The generation of visually relevant, high-quality sounds is a longstanding challenge of deep learning. Solving this challenge would allow sound designers to spend less time searching large foley databases for the sound that is relevant to a specific video scene. Despite promising results shown in [1, 2, 3, 4], generation of long (10+ seconds) and high-quality audio samples supporting a large variety of visual scenes remains to be a challenge. The goal of this work is to bridge this gap.
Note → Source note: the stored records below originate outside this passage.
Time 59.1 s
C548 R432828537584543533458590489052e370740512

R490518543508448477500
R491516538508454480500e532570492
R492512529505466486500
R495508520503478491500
To achieve this, we propose to tame the visually guided sound generation by shrinking a training dataset of audio spectrograms to a set of representative vectors aka. a codebook. Similar to word tokens in language modeling, these codebook vectors can be used by a transformer to sample a representation that can be easily decoded into a spectrogram. To employ visual information during sampling, we represent video frames as tokens and initialize the target sequence with them. This allows us to sample the next codebook token given the visual information and previously generated codebook tokens. Once autoregressive sampling is done, we remove the visual tokens from the sequence and reuse the pre-trained decoder part of the codebook autoencoder to decode the sampled sequence of codebook tokens into a sound spectrogram.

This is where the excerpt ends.